Generex Announces Acquisition of Additional 38% of
Post# of 36537
9:00 AM ET, 08/19/2019 - GlobeNewswire
Generex Now Owns 99% of Subsidiary Olaregen TherapeutixGenerex Satisfies Notes for $138,000 and $900,000 to clear debtNuGenerex Immuno-Oncology Spin-outEvaluating Acquisition of a Hospital NetworkCompleted Audit of Direct-to-Patient Pharmacy Business
MIRAMAR, Fla., Aug. 19, 2019 (GLOBE NEWSWIRE) -- Generex Biotechnology Corporation (www.generex.com) (OTCQB:GNBT) (“Generex”) is pleased to announce that Generex has acquired an additional 38% of Olaregen Therapeutix for a total Generex ownership of approximately 99% after the share exchange at $2.50 a share for GNBT stock, in a cashless transaction. An 8-K will be filed with the SEC outlining the details of the transaction. Also, Generex is pleased that today it paid the final payment of $138,000 to a noteholder to satisfy an outstanding note, which together with the payment of $900,000 on Friday August 16, clears over $1 million in debt from the books to further strengthen the Generex balance sheet as the Nasdaq up-list application is being processed.
Joseph Moscato, Generex President & Chief Executive Officer stated, “We are thrilled to acquire an additional 38% of Olaregen as we launch ExcellagenÒ into the marketplace. Today’s buyout of the Olaregen shareholders was unexpected and we are very happy that those shareholders believe enough in the Generex strategy that they exchanged their private shares for Generex public shares further demonstrating to us and our shareholders the value we are creating. We have had great feedback from the medical community about the use of Excellagen for the management of diabetic foot ulcers and other hard to heal wounds as evidenced by the recently awarded Seal of Approval from the American Podiatric Medical Association (APMA). Additionally, we are gaining acceptance in the Veterans Health Administration (VA) system as well as in major medical research institutions.
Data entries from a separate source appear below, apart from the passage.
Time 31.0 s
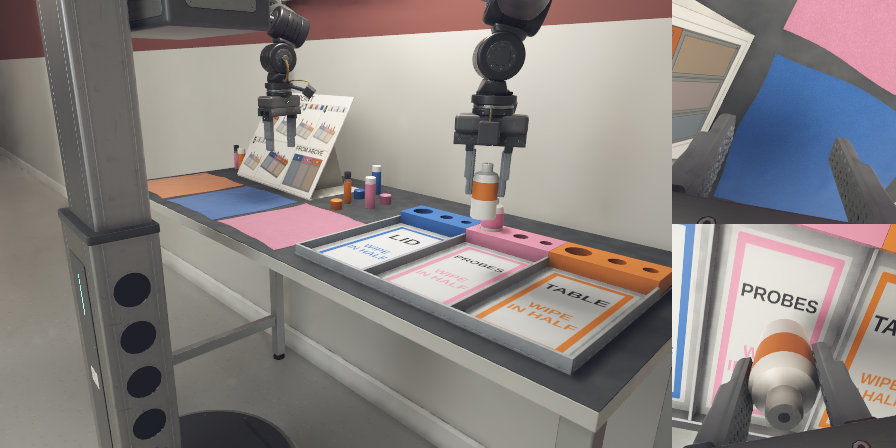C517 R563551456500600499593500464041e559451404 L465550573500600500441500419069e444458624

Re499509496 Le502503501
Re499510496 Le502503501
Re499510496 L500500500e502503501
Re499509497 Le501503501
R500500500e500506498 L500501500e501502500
Generex now owns close to 100% of this FDA cleared and approved treatment paradigm, additionally adding substantial shareholder value. This acquisition also demonstrates the true partnership approach that we take with our subsidiary companies, which have great, independent operating teams that work together to realize synergies across the NuGenerex family of companies. Our partners believe in our transformative model, and we are excited to accelerate the sales of Excellagen and the pipeline of Olaregen products that will be launching in the next several weeks and months.”
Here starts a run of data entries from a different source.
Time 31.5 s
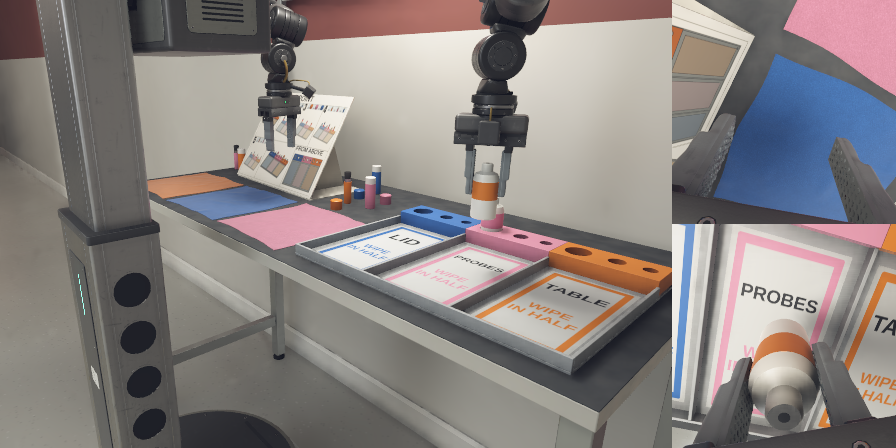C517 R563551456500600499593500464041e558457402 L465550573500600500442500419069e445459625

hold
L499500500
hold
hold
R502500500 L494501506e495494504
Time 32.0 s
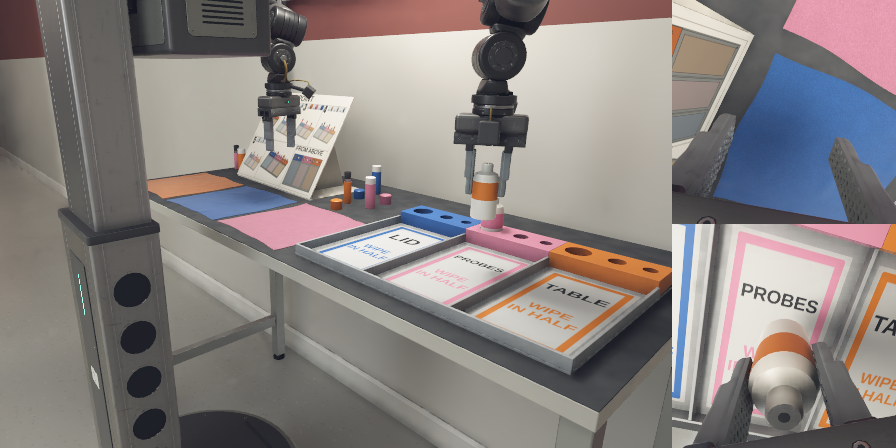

Mr. Moscato continued, “In addition to the exciting news about Olaregen, this morning we paid the final cash payment of $138,000 dollars to another note holder on top of the $900,000 final payment in cash Friday to another note holder, thereby closing those notes out completely, further enhancing our balance sheet as we make our move to the Nasdaq stock exchange.”
“Also, we are preparing the legal merger documents for NuGenerex Immuno-Oncology (NGIO) for the merger into a public entity. We are excited about this initiative, as the NGIO spin-out will enable us to recapture the value of our immuno-oncology assets, including the AE37 immunotherapeutic vaccine and the Ii-Key immune activation technology. We are also building additional value for shareholders with the acquisition of Kiromic Inc. and their clinical stage immunotherapy program, which has received the final orphan indication in ovarian cancer from the FDA. Moreover, Kiromic’s oral vaccine technology and the DIAMOND AI artificial intelligence algorithm for identification of neo-antigens will advance the treatment of cancer with personalized immunotherapy regimens. We believe the spin-out of NGIO and subsequent acquisitions will add hundreds of millions in assets and value to further enhance the Generex balance sheet.”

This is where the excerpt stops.